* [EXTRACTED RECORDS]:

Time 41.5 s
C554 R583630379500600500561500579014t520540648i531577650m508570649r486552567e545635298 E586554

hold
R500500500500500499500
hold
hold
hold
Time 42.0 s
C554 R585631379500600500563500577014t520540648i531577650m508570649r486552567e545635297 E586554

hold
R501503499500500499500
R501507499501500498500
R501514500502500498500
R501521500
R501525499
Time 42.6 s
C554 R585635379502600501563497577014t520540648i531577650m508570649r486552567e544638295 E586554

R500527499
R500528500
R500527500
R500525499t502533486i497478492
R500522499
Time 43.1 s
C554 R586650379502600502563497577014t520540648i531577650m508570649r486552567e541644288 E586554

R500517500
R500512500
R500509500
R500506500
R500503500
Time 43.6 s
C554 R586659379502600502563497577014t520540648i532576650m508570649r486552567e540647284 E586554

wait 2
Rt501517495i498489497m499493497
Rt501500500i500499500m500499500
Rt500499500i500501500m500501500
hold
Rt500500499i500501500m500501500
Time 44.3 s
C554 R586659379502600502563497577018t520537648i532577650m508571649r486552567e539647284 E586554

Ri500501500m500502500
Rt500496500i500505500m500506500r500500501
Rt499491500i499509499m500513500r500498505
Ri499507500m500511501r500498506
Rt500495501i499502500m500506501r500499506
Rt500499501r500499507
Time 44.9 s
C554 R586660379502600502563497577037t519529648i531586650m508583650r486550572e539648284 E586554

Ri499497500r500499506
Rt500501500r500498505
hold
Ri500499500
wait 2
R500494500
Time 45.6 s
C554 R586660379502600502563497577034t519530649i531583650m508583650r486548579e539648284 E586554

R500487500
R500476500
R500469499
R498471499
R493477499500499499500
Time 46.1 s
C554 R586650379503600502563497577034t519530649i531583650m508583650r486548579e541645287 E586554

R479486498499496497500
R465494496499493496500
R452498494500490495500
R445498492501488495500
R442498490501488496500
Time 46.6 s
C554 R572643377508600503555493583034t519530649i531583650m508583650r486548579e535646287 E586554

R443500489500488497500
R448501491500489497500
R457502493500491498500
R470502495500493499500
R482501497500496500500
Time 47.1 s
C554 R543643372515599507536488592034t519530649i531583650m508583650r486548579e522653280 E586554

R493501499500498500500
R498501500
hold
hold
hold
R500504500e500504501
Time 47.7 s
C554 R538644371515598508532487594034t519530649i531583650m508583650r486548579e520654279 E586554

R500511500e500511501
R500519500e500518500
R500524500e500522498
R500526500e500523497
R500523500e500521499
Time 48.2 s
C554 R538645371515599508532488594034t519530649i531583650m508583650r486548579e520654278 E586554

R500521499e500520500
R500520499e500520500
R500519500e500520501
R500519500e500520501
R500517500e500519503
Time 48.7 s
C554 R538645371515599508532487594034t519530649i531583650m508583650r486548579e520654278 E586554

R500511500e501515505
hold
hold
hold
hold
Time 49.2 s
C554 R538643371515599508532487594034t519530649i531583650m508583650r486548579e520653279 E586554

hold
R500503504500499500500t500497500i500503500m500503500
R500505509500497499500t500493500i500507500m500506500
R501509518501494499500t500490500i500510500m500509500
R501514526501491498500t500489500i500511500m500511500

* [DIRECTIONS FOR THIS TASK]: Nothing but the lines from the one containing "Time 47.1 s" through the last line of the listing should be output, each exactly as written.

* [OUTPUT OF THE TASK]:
Time 47.1 s
C554 R543643372515599507536488592034t519530649i531583650m508583650r486548579e522653280 E586554

R493501499500498500500
R498501500
hold
hold
hold
R500504500e500504501
Time 47.7 s
C554 R538644371515598508532487594034t519530649i531583650m508583650r486548579e520654279 E586554

R500511500e500511501
R500519500e500518500
R500524500e500522498
R500526500e500523497
R500523500e500521499
Time 48.2 s
C554 R538645371515599508532488594034t519530649i531583650m508583650r486548579e520654278 E586554

R500521499e500520500
R500520499e500520500
R500519500e500520501
R500519500e500520501
R500517500e500519503
Time 48.7 s
C554 R538645371515599508532487594034t519530649i531583650m508583650r486548579e520654278 E586554

R500511500e501515505
hold
hold
hold
hold
Time 49.2 s
C554 R538643371515599508532487594034t519530649i531583650m508583650r486548579e520653279 E586554

hold
R500503504500499500500t500497500i500503500m500503500
R500505509500497499500t500493500i500507500m500506500
R501509518501494499500t500490500i500510500m500509500
R501514526501491498500t500489500i500511500m500511500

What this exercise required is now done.